Jared hung out with drug addicts, lost 28 pounds, supposedly lived rough on the streets of New York, and, at the director’s urging refrained from sex (and sugar) to become his character in the movie, junkie Harry Goldfarb. As Laurence Olivier once said to Dustin Hoffman on the set of Marathon Man (1976): ‘Why not try acting? It’s much easier.’
American Psycho (2000) STARZPLAY, Amazon Rent/Buy
Another of the actor’s roles in a left-field novel adaptation, Leto takes the secondary part of yuppie Paul Allen, Mary Harron’s take on Bret Easton Ellis’s satire American Psycho (1991).
Allen becomes Patrick Bateman’s (Christian Bale) third victim after outshining him with a superior business card and the ability to secure upscale restaurant bookings.
Which naturally enough provokes Bateman into killing his perceived rival with a mirror-polished axe to the strains of Huey Lewis’s Hip to Be Square. As you do.
Fight Club (1999) Netflix, Amazon Prime, Amazon Rent/Buy
Leto first worked with David Fincher in his adaptation of Chuck Palahniuk’s cult 1996 novel.

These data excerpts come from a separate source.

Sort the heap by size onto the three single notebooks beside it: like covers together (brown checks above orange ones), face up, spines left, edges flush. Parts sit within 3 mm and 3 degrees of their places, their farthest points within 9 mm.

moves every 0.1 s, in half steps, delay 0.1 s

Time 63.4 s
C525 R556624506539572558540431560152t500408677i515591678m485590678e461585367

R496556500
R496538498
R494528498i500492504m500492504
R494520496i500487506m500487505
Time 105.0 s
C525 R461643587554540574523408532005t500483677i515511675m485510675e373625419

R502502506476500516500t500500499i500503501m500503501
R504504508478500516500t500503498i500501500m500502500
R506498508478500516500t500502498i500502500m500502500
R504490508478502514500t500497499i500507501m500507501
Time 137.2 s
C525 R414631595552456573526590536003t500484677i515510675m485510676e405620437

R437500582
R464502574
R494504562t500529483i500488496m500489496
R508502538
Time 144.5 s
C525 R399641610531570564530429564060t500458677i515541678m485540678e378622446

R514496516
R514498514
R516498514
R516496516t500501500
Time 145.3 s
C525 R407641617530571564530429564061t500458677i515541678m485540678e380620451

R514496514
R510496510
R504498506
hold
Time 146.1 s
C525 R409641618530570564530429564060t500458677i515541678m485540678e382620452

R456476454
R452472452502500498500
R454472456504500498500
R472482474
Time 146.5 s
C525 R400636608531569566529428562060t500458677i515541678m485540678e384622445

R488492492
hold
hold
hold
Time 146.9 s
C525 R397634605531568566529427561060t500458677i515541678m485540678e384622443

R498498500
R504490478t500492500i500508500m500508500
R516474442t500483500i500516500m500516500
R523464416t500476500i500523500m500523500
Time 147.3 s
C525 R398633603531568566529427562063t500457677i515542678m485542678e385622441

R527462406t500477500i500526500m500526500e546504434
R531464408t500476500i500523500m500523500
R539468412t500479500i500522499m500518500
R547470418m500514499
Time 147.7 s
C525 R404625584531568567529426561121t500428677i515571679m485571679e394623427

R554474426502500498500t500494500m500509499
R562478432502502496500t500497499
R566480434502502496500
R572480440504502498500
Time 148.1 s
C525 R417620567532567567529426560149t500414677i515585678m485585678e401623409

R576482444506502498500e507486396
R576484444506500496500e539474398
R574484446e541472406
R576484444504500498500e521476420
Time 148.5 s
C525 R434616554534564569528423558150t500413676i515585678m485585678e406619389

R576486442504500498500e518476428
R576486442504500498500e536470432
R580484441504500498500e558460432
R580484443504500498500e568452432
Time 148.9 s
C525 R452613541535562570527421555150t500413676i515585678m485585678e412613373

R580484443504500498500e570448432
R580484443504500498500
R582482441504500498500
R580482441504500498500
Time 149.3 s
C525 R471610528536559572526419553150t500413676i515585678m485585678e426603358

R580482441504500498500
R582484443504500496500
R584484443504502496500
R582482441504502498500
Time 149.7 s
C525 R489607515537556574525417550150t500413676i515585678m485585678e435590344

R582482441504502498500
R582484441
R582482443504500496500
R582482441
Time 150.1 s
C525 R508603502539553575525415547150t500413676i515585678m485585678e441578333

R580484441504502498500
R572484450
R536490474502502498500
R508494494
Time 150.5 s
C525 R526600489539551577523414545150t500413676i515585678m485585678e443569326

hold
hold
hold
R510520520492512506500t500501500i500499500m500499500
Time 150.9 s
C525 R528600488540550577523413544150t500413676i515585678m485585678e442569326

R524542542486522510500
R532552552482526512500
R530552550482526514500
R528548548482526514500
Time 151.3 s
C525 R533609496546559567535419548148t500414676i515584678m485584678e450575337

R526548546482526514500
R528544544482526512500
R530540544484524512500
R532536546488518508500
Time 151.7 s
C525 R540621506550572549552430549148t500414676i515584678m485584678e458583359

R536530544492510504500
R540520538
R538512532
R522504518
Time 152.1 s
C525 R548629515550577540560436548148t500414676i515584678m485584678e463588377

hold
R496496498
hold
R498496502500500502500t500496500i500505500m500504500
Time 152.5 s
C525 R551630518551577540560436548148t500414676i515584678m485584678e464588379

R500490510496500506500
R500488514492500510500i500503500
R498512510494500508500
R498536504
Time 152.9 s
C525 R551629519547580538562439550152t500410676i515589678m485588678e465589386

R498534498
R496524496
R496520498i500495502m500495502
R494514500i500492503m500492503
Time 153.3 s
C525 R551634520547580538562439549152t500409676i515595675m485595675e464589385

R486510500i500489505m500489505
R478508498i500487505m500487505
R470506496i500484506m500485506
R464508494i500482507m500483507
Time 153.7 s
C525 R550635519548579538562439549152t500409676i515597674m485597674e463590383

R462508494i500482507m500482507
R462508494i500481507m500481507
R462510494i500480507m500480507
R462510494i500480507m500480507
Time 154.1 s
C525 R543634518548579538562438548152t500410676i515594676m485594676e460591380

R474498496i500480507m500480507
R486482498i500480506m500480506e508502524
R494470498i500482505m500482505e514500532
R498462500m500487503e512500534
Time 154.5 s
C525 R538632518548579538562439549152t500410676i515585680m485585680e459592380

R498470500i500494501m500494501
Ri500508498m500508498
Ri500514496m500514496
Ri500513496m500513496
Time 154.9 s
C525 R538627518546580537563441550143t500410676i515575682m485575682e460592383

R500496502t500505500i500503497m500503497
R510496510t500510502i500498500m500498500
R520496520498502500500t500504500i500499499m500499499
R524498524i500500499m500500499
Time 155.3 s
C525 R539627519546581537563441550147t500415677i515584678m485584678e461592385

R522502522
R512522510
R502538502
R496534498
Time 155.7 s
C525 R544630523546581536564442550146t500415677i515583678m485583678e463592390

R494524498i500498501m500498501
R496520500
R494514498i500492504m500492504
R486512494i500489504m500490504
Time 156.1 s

Standing out from the other shaven-headed FC members by virtue of his peroxide locks, Leto plays Angel Face, a leading light in Tyler Durden’s (Brad Pitt’s) ‘Project Mayhem’.
Unfortunately, Angel Face’s good looks earn him a vicious beat down from Ed Norton’s Narrator.
Prefontaine (1997) Amazon Rent/Buy
After his successful stint as Jordan Catalano in the cult teen drama series My So-Called Life (1994-5), sports biopic Prefontaine gave Jared Leto his breakout role.
Aided by his resemblance to the athlete, Leto played Steve Prefontaine, the record-breaking long-distance runner who died tragically young in a car crash aged just 24.
Leto’s typical dedication led him to adopt Prefontaine’s voice, running style and mannerisms, so much so that the runner’s sister Linda broke down in tears when she met him in character.
The following year Billy Crudup (The Morning Show) played Prefontaine in Without Limits.
Jared Leto’s next starring role will be in the upcoming Marvel movie Morbius, playing a non-supernatural ‘living vampire.’ I shudder to think how far the actor’s method researches took him in preparing for this particular role.